Per dare un’idea della vita che il poeta conduceva a Marina, riportiamo uno stralcio del giornale “La Tribuna” che nel luglio del 1904 scriveva:

“D’Annunzio, che già cantò nelle sue Laudi questa piccola plaga ridente, l’ha prescelta quest’anno per passarvi quattro mesi.
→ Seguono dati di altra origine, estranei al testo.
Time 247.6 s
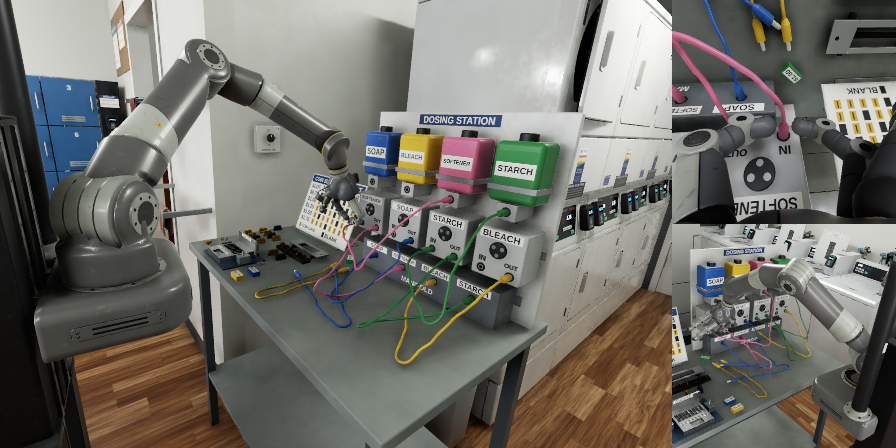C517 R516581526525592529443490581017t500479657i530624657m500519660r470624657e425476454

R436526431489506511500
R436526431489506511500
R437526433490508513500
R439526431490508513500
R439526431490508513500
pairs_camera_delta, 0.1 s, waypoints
Egli vi studia e vi scrive con alacrità fenomenale, trovando il tempo e il modo di rinfrescare il suo spirito con lunghe passeggiate mattutine, immersioni nel fresco Tirreno, gite in barca, e dedicando qualche ora del giorno alla pesca con la bilancia, in una capanna posta alla foce del fiume”35.

Al contrario di quanto riportato nell’articolo, il poetà si trattenne molto di più a Marina, abbiamo sue notizie e della Rudinì, ancora nell’estate del 1905, periodo stressante per D’Annunzio per le condizioni di salute precaria dellaDi Rudinì; ma da questa data in poi sono rare le notizie del poeta a Marina; infatti tranne qualche rara incursione per lavorare in completa pace nella “Casa Rossa”, D’Annunzio lascerà per sempre Marina, molto diversa oramai da quel posto solitario che tanto aveva amato e che tana ispirazione gli aveva trasmesso, anche se fervida rimane l’immagine di quei luoghi fotografati nelle sue poesie.